Руки у Спорышева были крепкие, рабочие, с узловатыми венами и слегка растопыренными пальцами. Но все, что он ни делал — вытирал ли салфеткой стаканы, резал ли перочинным ножом хлеб или ставил на табуретку тарелку, — выходило у него ловко, спокойно и аккуратно.
— Ну чего ты голову повесил? — сказал Спорышев, когда первая порция водки была выпита. — Напугала тебя катавасия, которую подняли троцкисты? А ты не бойся, голубчик, не впадай в панику. Партия не младенец, она сумеет сплотить свои ряды. И потом, запомни, дружок, троцкистская оппозиция не имеет и не может иметь никакой связи с народом потому, что ее лидеры — типичные авантюристы в политике. Конечно, они могут принести немало вреда — сбить с пути отдельных неустойчивых рабочих, посеять в душах сомнение, — но партию никакая оппозиция с пути не собьет.
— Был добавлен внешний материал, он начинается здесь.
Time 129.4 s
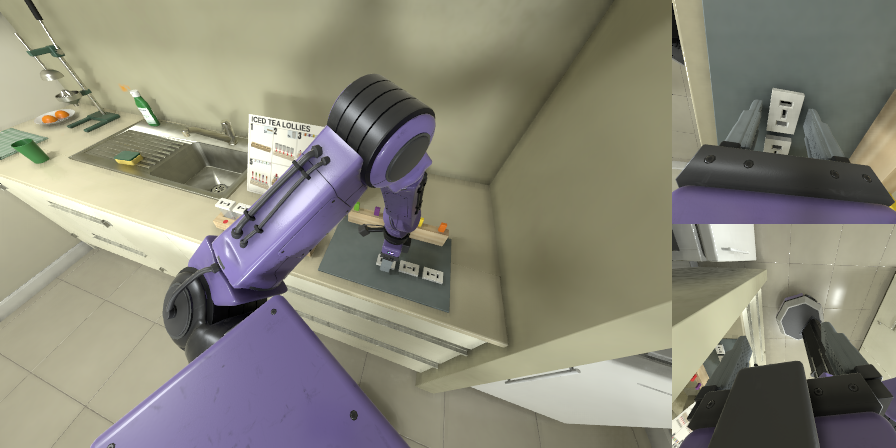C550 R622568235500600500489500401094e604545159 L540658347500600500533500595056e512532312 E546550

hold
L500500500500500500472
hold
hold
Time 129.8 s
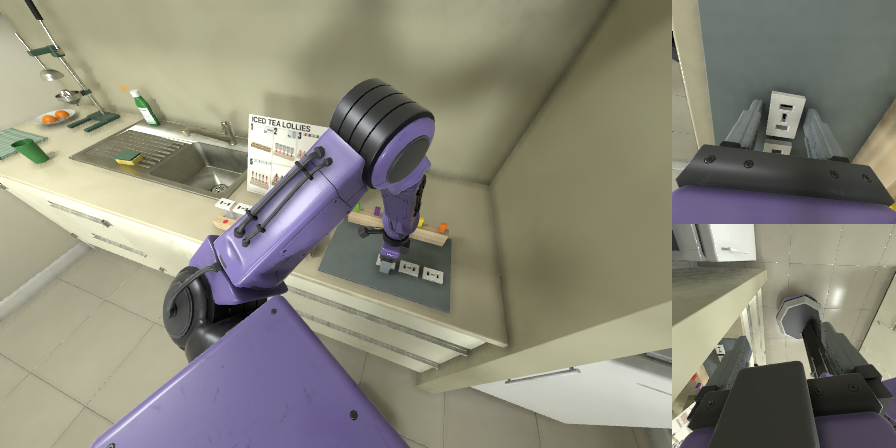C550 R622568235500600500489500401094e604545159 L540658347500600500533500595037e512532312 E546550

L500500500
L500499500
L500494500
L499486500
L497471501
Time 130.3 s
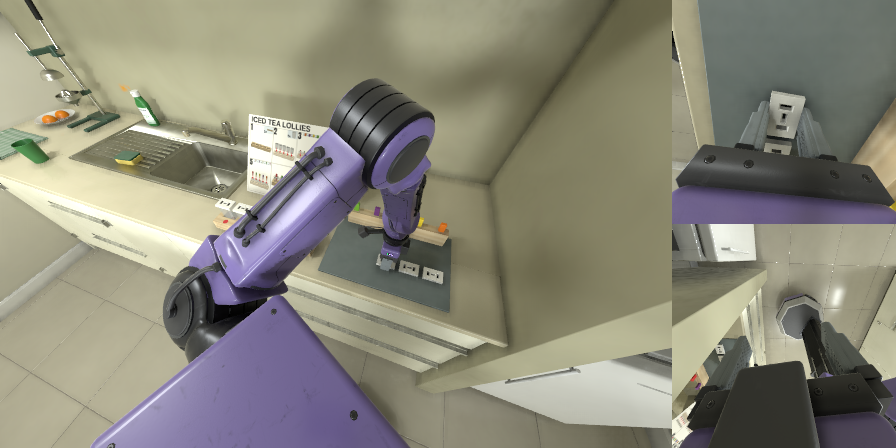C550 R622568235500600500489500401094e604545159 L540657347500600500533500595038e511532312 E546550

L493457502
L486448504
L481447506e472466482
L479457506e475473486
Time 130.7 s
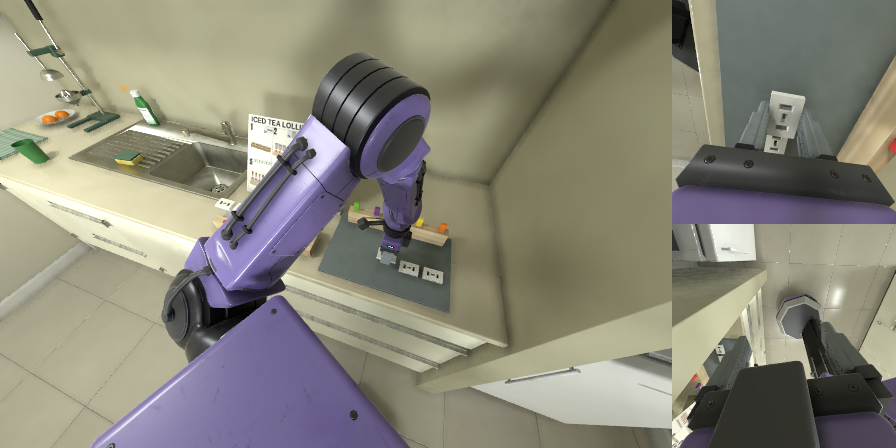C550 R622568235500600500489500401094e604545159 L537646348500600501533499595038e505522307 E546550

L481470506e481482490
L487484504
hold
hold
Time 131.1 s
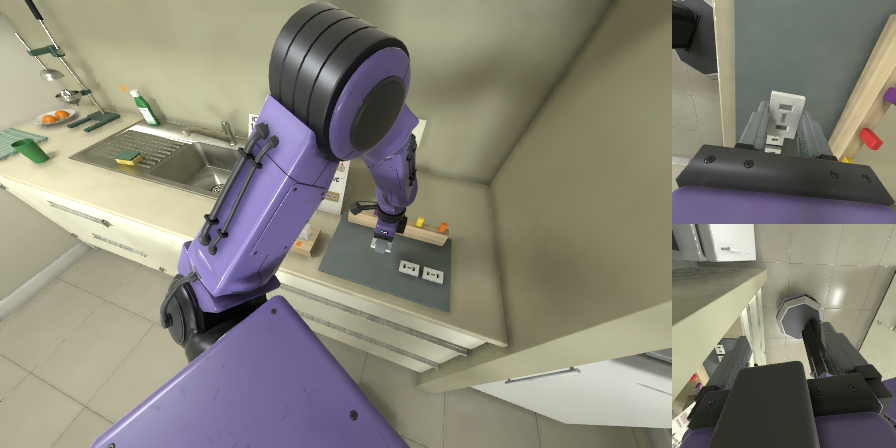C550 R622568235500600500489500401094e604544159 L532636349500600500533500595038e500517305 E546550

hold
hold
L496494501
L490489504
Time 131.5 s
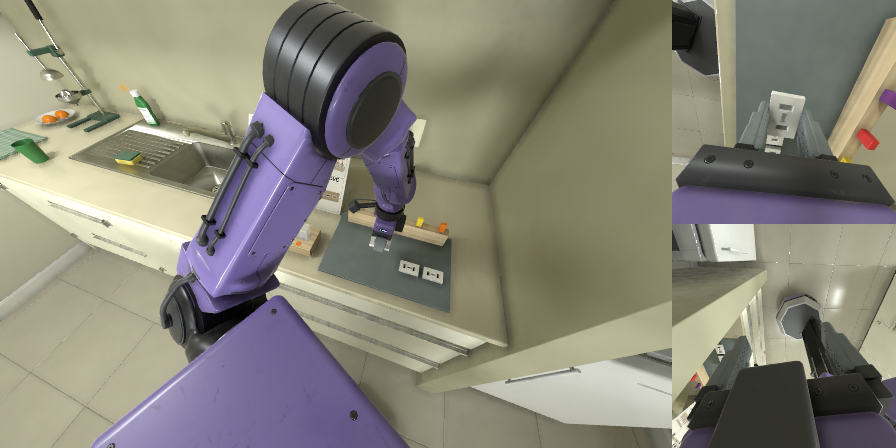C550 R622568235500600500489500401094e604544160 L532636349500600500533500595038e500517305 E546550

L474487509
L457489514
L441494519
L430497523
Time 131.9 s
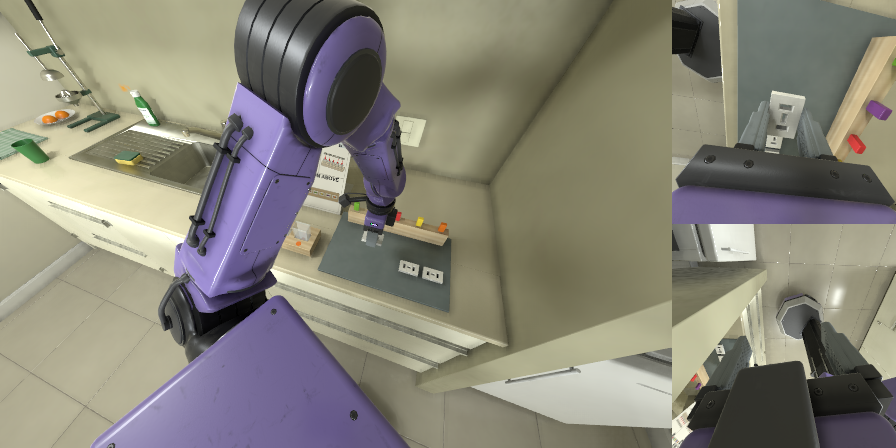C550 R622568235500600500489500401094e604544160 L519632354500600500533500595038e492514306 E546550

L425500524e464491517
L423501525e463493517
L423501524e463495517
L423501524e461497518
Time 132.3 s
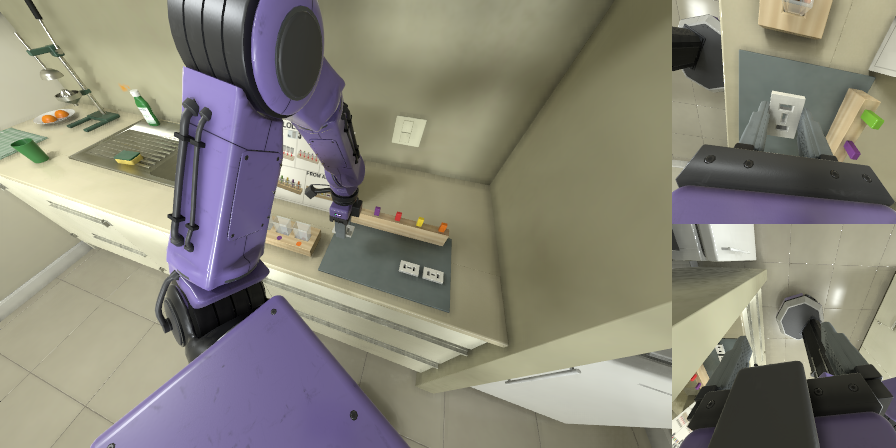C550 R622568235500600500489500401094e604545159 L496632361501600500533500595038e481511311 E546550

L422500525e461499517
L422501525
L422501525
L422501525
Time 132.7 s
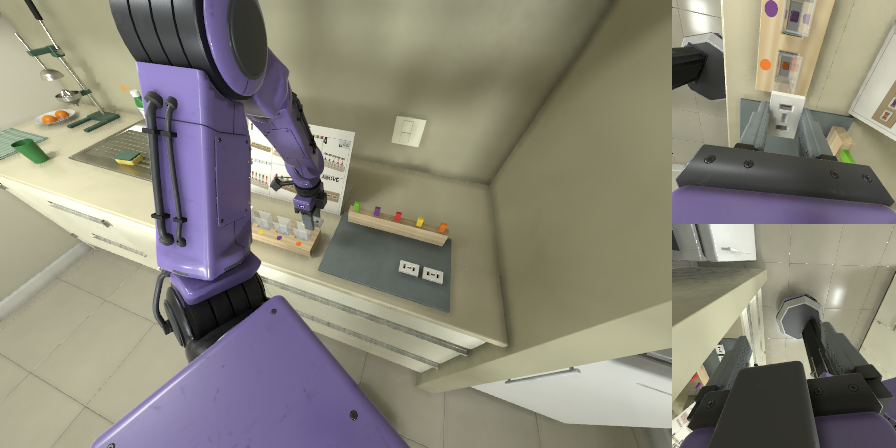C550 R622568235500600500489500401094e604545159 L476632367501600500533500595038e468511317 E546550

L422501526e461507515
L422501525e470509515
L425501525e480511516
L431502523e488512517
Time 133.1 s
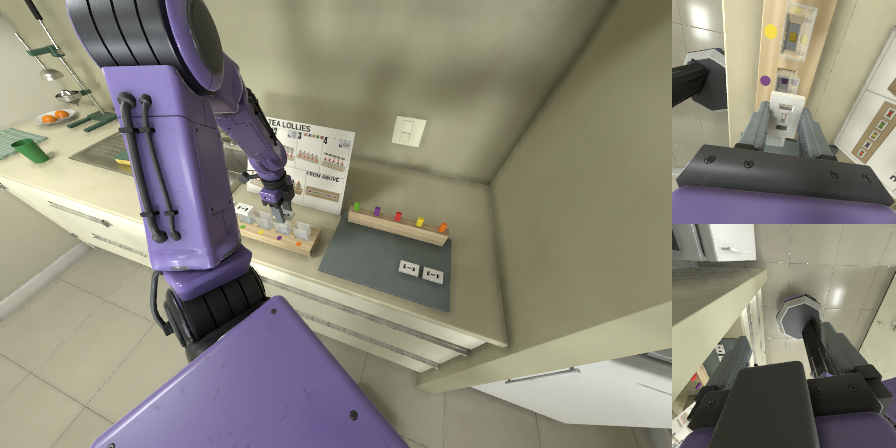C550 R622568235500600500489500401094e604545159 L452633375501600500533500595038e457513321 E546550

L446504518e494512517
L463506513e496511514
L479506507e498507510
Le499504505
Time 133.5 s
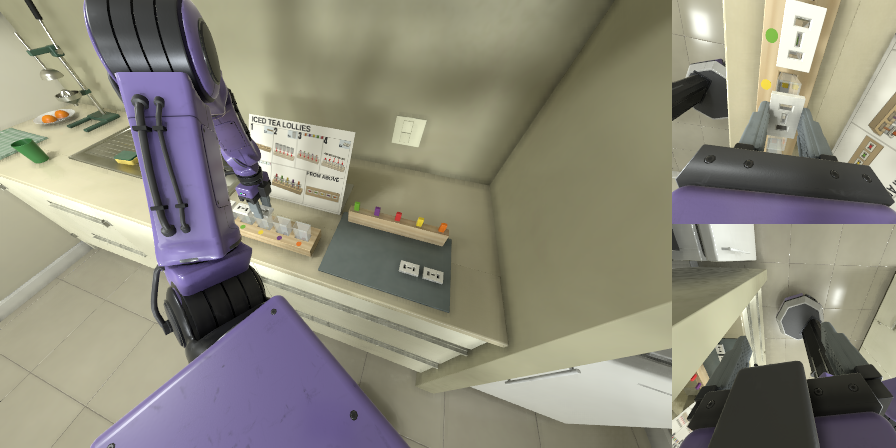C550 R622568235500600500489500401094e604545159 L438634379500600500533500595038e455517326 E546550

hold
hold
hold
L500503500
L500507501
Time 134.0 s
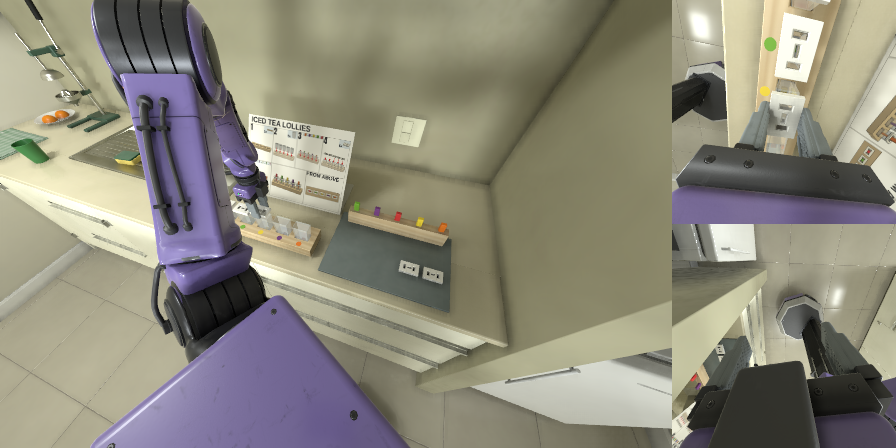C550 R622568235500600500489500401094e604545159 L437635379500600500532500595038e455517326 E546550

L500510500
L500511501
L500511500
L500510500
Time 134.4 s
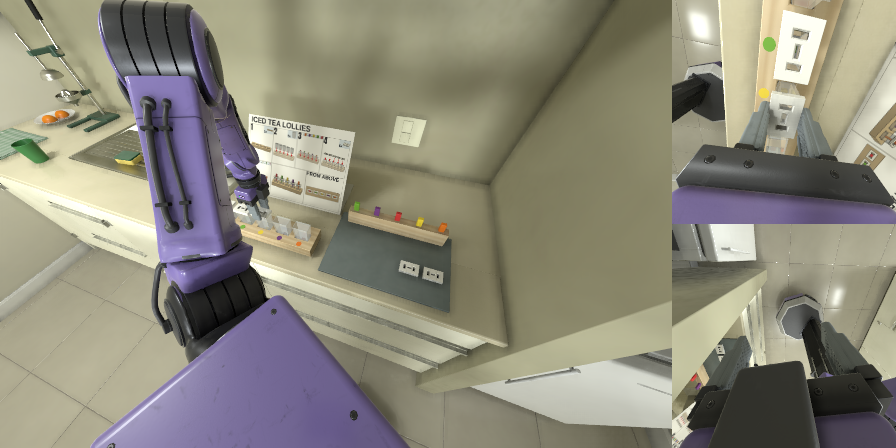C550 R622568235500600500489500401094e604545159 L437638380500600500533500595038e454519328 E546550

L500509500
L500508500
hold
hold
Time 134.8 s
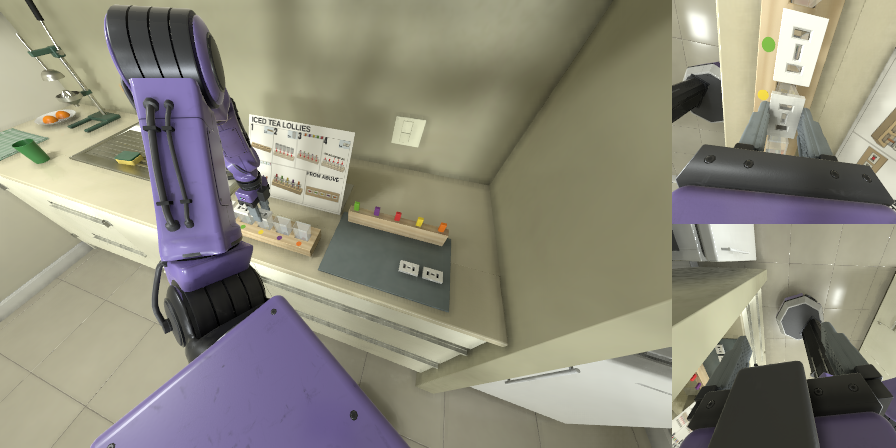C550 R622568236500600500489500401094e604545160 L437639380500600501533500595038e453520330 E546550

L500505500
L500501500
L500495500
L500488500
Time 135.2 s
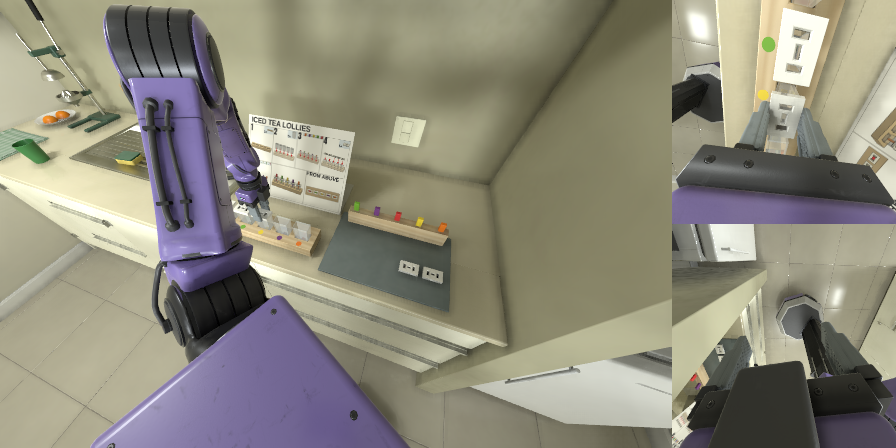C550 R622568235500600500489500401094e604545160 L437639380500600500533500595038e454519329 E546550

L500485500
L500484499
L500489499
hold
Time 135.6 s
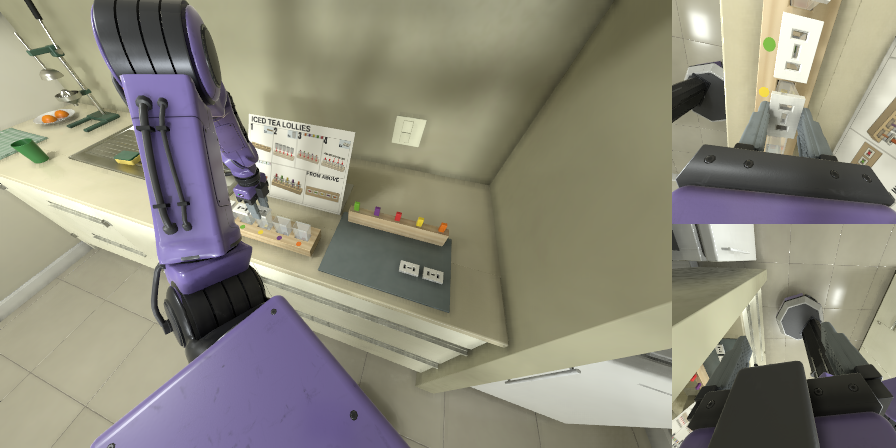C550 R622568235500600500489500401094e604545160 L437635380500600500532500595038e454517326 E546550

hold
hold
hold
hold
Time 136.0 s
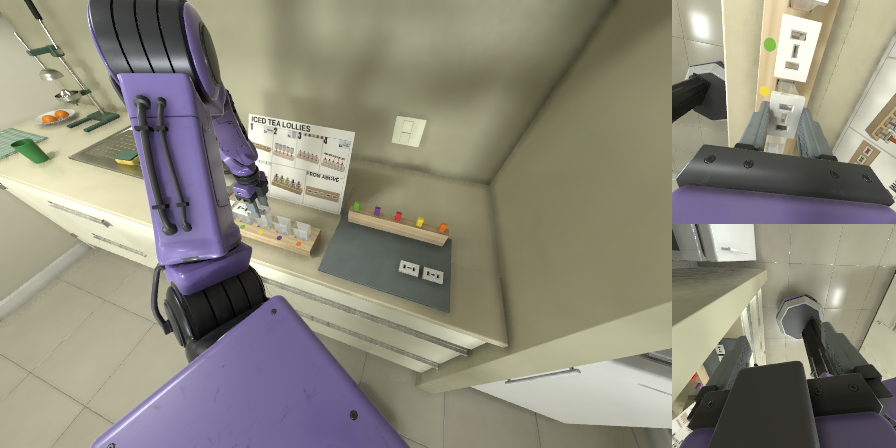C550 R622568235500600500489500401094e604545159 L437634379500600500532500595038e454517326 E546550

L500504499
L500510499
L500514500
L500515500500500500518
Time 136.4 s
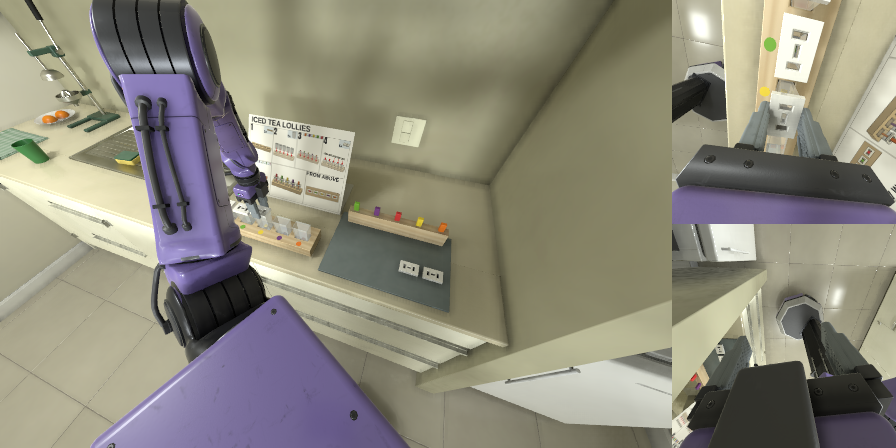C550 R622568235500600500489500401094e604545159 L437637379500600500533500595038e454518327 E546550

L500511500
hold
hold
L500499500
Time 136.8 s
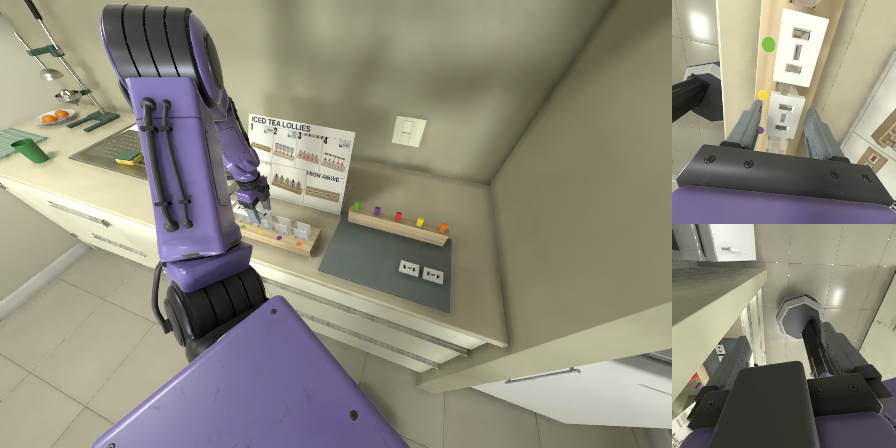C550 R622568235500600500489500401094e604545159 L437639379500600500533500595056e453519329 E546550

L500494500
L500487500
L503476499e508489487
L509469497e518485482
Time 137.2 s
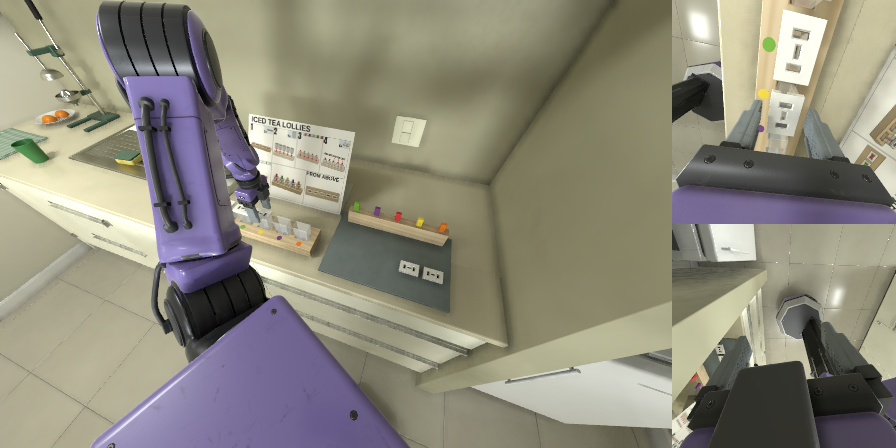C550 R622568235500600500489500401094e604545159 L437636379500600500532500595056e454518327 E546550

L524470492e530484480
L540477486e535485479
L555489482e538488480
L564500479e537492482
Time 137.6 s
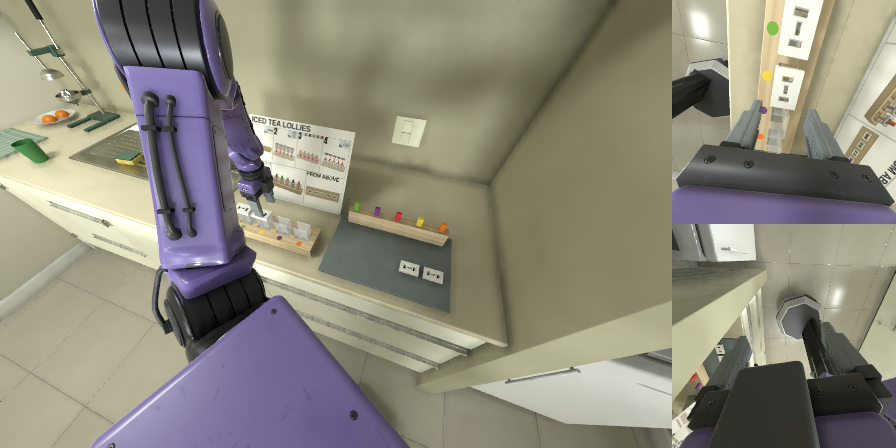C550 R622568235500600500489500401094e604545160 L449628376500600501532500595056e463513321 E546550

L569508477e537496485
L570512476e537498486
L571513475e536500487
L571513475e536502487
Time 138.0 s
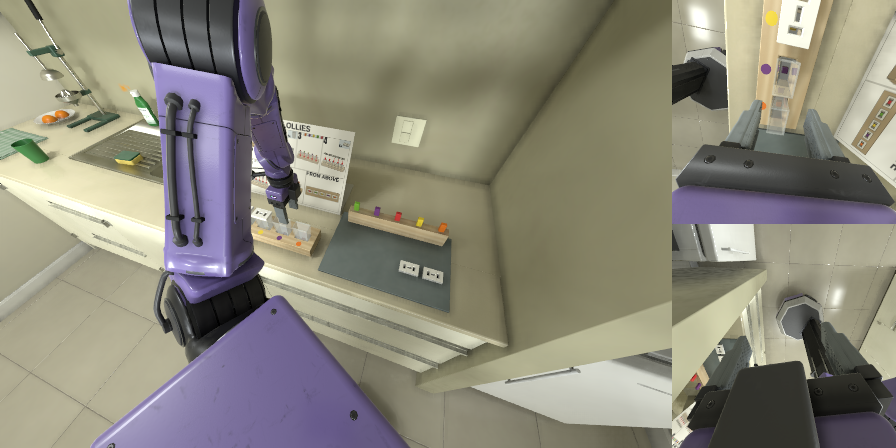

— Они, по-моему, стали уже сколачивать свою оппозиционную партию, — сказал Александр. — Ездят по губерниям, выступают с докладами, строчат директивы и указания, рассылают их на места.
Спорышев махнул рукой:
— Все это известно! Однако партия и народ отлично понимают, куда могут завести страну троцкистские извращения, и, если надо будет, сумеют дать оппозиции по рукам, можешь в этом не сомневаться.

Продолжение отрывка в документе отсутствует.